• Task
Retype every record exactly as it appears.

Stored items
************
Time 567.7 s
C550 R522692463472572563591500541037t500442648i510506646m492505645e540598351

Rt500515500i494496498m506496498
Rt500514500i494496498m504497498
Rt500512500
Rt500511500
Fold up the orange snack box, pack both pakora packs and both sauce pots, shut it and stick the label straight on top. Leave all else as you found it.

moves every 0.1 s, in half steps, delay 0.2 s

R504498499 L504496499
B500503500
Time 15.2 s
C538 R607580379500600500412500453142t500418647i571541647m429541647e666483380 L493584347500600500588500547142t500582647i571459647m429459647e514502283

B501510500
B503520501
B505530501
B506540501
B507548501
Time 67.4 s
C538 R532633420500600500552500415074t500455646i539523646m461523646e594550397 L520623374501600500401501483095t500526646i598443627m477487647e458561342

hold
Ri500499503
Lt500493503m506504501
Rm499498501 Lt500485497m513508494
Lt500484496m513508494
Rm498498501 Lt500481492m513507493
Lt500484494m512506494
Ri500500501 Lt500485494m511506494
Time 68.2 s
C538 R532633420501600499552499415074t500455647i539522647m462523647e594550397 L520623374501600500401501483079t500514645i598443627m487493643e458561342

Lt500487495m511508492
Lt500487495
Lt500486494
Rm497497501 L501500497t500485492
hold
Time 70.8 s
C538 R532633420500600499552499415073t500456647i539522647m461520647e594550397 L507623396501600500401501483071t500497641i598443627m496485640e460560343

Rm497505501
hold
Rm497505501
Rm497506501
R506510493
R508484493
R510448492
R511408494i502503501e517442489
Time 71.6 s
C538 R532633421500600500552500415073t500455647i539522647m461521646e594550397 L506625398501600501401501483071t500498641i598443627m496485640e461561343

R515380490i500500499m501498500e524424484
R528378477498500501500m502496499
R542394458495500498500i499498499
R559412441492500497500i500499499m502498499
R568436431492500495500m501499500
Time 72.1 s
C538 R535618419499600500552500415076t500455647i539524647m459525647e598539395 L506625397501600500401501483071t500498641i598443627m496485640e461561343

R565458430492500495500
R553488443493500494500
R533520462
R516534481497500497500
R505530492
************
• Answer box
Time 567.7 s
C550 R522692463472572563591500541037t500442648i510506646m492505645e540598351

Rt500515500i494496498m506496498
Rt500514500i494496498m504497498
Rt500512500
Rt500511500
Fold up the orange snack box, pack both pakora packs and both sauce pots, shut it and stick the label straight on top. Leave all else as you found it.

moves every 0.1 s, in half steps, delay 0.2 s

R504498499 L504496499
B500503500
Time 15.2 s
C538 R607580379500600500412500453142t500418647i571541647m429541647e666483380 L493584347500600500588500547142t500582647i571459647m429459647e514502283

B501510500
B503520501
B505530501
B506540501
B507548501
Time 67.4 s
C538 R532633420500600500552500415074t500455646i539523646m461523646e594550397 L520623374501600500401501483095t500526646i598443627m477487647e458561342

hold
Ri500499503
Lt500493503m506504501
Rm499498501 Lt500485497m513508494
Lt500484496m513508494
Rm498498501 Lt500481492m513507493
Lt500484494m512506494
Ri500500501 Lt500485494m511506494
Time 68.2 s
C538 R532633420501600499552499415074t500455647i539522647m462523647e594550397 L520623374501600500401501483079t500514645i598443627m487493643e458561342

Lt500487495m511508492
Lt500487495
Lt500486494
Rm497497501 L501500497t500485492
hold
Time 70.8 s
C538 R532633420500600499552499415073t500456647i539522647m461520647e594550397 L507623396501600500401501483071t500497641i598443627m496485640e460560343

Rm497505501
hold
Rm497505501
Rm497506501
R506510493
R508484493
R510448492
R511408494i502503501e517442489
Time 71.6 s
C538 R532633421500600500552500415073t500455647i539522647m461521646e594550397 L506625398501600501401501483071t500498641i598443627m496485640e461561343

R515380490i500500499m501498500e524424484
R528378477498500501500m502496499
R542394458495500498500i499498499
R559412441492500497500i500499499m502498499
R568436431492500495500m501499500
Time 72.1 s
C538 R535618419499600500552500415076t500455647i539524647m459525647e598539395 L506625397501600500401501483071t500498641i598443627m496485640e461561343

R565458430492500495500
R553488443493500494500
R533520462
R516534481497500497500
R505530492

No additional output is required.